From: AlterNet
by Jeff Morey
May 15, 2013
The
manhunt for the Boston Marathon bombing suspects offered the nation a
window into the stunning military-style capabilities of our local law
enforcement agencies. For the past 30 years, police departments
throughout the United States have benefitted from the government’s
largesse in the form of military weaponry and training, incentives offered in the ongoing “war on drugs.” For
the average citizen watching events such as the intense pursuit of the
Tsarnaev brothers on television, it would be difficult to discern
between fully outfitted police SWAT teams and the military.
The lines blurred even further Monday as
a new dynamic was introduced to the militarization of domestic law
enforcement. By making a few subtle changes to a regulation in the U.S.
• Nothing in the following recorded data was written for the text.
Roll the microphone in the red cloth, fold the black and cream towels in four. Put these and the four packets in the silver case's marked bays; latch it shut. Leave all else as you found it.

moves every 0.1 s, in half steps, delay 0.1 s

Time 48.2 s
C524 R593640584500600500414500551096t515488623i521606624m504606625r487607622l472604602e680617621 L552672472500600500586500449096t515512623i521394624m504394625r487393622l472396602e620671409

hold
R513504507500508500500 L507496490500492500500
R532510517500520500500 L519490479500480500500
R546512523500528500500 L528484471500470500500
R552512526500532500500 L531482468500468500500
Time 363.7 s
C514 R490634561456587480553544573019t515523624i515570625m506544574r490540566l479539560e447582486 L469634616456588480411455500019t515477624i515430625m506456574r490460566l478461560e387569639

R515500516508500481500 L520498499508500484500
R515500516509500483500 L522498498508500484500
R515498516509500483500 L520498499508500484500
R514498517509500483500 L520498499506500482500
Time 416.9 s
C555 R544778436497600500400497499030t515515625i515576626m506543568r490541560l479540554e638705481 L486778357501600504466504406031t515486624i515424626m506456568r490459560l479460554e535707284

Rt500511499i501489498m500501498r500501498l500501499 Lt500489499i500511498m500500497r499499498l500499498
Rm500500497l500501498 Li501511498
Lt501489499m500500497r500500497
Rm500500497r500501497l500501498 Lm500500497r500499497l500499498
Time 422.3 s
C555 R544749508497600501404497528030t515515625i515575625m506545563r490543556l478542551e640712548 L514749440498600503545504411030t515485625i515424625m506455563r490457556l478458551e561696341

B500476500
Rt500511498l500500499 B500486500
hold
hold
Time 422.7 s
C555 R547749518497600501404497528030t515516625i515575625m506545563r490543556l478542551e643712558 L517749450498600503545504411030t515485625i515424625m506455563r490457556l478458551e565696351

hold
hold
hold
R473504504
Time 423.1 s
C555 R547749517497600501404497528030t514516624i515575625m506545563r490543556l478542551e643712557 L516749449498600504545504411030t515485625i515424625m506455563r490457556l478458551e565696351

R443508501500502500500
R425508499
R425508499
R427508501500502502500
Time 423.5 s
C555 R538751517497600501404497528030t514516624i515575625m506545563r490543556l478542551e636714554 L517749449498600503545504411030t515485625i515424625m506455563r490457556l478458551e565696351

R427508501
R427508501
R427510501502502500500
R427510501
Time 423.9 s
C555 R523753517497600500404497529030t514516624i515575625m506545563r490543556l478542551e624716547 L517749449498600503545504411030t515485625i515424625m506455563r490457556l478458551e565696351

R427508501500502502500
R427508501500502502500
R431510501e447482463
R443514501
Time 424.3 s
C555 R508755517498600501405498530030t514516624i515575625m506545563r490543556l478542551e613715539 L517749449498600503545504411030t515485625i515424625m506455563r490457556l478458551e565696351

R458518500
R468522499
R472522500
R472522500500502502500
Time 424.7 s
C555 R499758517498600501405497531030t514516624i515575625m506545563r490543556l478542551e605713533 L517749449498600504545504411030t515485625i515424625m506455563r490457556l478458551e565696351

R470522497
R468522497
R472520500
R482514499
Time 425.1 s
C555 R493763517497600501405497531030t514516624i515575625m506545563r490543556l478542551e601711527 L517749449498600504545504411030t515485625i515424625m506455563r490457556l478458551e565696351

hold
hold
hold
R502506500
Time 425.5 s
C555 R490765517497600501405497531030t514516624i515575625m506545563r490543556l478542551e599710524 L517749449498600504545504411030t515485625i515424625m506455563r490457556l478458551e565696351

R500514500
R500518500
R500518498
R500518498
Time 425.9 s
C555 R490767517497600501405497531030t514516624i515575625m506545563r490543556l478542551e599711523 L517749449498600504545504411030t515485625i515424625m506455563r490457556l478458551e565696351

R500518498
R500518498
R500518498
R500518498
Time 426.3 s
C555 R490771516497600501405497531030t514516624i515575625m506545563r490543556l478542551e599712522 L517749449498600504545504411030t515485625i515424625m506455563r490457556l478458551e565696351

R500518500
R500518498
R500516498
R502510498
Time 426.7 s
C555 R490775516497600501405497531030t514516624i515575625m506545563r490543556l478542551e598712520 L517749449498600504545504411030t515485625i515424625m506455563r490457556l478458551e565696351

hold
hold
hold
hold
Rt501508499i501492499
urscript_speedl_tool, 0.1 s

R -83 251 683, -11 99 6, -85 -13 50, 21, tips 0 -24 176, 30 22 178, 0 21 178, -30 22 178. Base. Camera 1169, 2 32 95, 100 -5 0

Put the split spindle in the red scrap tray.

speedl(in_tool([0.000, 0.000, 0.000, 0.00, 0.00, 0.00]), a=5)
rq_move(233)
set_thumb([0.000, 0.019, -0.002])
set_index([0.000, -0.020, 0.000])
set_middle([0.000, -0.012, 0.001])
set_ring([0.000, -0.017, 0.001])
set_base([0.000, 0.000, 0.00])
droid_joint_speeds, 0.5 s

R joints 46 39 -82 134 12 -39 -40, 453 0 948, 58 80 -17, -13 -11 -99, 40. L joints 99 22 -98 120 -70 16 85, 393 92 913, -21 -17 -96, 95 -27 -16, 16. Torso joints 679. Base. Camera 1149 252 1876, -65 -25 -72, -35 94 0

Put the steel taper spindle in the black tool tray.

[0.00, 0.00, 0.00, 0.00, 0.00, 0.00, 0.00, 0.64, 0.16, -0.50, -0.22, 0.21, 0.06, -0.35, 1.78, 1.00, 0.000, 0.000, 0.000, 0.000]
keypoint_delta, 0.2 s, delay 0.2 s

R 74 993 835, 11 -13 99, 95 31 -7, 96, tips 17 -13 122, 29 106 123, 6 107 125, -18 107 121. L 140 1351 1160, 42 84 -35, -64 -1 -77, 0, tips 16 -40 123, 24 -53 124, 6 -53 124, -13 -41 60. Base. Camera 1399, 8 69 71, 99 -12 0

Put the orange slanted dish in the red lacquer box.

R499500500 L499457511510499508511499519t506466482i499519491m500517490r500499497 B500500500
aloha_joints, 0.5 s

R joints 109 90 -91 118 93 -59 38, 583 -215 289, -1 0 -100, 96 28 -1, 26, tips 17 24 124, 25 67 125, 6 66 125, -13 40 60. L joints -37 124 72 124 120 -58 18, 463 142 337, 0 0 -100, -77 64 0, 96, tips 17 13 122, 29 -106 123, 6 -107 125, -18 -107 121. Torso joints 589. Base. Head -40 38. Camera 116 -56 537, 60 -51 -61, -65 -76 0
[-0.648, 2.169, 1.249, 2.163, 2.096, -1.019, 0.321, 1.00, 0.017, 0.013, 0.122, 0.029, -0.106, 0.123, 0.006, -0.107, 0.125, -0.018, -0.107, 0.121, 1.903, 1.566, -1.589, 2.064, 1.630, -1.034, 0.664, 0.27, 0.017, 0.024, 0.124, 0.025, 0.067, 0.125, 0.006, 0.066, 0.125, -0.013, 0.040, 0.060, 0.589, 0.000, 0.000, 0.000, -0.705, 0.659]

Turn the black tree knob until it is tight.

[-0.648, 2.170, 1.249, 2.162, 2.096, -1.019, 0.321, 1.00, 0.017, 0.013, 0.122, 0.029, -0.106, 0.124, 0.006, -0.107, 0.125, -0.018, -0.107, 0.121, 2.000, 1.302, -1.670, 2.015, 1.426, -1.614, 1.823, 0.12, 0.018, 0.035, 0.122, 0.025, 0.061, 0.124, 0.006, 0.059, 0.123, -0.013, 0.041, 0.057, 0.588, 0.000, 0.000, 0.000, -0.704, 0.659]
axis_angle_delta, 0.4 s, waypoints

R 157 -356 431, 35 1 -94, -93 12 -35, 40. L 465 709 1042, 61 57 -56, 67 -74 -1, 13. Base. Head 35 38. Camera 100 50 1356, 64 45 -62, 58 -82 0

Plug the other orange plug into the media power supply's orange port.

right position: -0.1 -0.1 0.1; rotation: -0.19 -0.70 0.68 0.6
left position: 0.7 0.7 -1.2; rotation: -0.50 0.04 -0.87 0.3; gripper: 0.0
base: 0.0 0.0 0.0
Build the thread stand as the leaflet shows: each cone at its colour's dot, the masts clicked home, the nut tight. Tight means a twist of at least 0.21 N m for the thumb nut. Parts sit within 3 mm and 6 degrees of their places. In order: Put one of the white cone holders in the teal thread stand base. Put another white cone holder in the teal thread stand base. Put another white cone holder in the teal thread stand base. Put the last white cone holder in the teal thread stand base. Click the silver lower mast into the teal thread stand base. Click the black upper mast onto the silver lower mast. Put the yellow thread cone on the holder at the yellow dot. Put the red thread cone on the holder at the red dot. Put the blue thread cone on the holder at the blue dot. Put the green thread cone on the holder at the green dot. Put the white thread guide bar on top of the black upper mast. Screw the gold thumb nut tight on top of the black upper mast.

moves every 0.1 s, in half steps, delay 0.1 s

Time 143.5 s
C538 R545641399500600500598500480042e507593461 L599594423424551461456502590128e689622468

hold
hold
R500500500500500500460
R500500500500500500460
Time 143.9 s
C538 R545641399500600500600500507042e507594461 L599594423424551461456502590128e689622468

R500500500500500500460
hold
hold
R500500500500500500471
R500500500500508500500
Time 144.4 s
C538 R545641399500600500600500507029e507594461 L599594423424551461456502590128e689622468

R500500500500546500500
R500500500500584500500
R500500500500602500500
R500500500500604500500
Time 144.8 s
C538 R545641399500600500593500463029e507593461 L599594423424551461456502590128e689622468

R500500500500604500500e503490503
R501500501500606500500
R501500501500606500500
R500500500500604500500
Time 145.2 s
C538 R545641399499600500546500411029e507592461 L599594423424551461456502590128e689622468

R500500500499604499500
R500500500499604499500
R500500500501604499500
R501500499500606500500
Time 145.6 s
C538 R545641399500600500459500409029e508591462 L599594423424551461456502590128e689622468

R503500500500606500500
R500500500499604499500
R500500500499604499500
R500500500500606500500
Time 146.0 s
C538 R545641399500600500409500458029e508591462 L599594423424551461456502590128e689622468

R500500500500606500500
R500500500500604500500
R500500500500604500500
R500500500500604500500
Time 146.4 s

Code titled “Defense Support of Civilian Law Enforcement Agencies” the
military has quietly granted itself the ability to police the streets
without obtaining prior local or state consent, upending a precedent
that has been in place for more than two centuries.
The
most objectionable aspect of the regulatory change is the inclusion of
vague language that permits military intervention in the event of “civil
disturbances.” According to the rule: “Federal military commanders have
the authority, in extraordinary emergency circumstances where prior
authorization by the President is impossible and duly constituted local
authorities are unable to control the situation, to engage temporarily
in activities that are necessary to quell large-scale, unexpected civil
disturbances.”
Bruce
Afran, a civil liberties attorney and constitutional law professor at
Rutgers University, calls the rule, “a wanton power grab by the
military.” He says, “It’s quite shocking actually because it violates
the long-standing presumption that the military is under civilian
control.”
A
defense official who declined to be named takes a different view of the
rule, claiming, “The authorization has been around over 100 years; it’s
not a new authority. It’s been there but it hasn’t been exercised. This
is a carryover of domestic policy.” Moreover, he insists the Pentagon
doesn’t “want to get involved in civilian law enforcement. It’s one of
those red lines that the military hasn’t signed up for.” Nevertheless,
he says, “every person in the military swears an oath of allegiance to
the Constitution of the United States to defend that Constitution
against all enemies foreign and domestic.”
One
of the more disturbing aspects of the new procedures that govern
military command on the ground in the event of a civil disturbance
relates to authority. Not only does it fail to define what circumstances
would be so severe that the president’s authorization is “impossible,”
it grants full presidential authority to “Federal military commanders.”
According to the defense official, a commander is defined as follows:
“Somebody who’s in the position of command, has the title commander. And
most of the time they are centrally selected by a board, they’ve gone
through additional schooling to exercise command authority.”
As
it is written, this “commander” has the same power to authorize
military force as the president in the event the president is somehow
unable to access a telephone. (The rule doesn’t address the statutory
chain of authority that already exists in the event a sitting president
is unavailable.) In doing so, this commander must exercise judgment in
determining what constitutes, “wanton destruction of property,”
“adequate protection for Federal property,” “domestic violence,” or
“conspiracy that hinders the execution of State or Federal law,” as
these are the circumstances that might be considered an “emergency.”
“These
phrases don’t have any legal meaning,” says Afran. “It’s no different
than the emergency powers clause in the Weimar constitution [of the
German Reich]. It’s a grant of emergency power to the military to rule
over parts of the country at their own discretion.”